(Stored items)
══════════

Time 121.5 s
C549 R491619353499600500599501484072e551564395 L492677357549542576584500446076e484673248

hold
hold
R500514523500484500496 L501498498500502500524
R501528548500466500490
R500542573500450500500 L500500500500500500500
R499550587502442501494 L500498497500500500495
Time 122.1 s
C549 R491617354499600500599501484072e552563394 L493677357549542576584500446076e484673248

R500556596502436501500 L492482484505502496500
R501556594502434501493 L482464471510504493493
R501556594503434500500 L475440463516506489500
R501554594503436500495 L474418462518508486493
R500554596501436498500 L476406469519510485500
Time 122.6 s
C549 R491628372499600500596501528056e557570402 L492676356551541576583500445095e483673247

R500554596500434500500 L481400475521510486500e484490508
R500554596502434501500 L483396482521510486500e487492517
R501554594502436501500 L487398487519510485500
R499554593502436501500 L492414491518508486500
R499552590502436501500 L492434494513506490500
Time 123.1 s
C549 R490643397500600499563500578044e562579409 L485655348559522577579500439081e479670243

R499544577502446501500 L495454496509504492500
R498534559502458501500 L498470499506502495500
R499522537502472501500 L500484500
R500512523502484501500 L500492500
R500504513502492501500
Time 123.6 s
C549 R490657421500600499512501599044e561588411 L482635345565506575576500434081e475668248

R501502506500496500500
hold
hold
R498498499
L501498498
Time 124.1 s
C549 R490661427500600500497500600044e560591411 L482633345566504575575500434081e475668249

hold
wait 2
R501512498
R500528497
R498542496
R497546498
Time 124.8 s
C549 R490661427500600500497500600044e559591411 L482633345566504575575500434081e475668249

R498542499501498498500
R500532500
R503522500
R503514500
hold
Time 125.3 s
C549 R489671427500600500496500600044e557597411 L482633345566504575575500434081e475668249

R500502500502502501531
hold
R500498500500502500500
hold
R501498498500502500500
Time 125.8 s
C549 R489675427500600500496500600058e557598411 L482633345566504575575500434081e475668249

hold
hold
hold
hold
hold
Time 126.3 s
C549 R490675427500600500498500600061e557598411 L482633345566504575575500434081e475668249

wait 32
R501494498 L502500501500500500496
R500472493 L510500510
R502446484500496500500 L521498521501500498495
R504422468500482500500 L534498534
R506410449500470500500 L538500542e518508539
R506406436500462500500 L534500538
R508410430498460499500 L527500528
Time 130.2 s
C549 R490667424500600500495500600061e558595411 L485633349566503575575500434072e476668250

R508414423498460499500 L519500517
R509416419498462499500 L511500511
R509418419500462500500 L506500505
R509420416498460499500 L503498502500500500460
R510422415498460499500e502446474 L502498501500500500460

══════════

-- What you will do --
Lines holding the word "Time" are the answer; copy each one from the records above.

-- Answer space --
Time 121.5 s
Time 122.1 s
Time 122.6 s
Time 123.1 s
Time 123.6 s
Time 124.1 s
Time 124.8 s
Time 125.3 s
Time 125.8 s
Time 126.3 s
Time 130.2 s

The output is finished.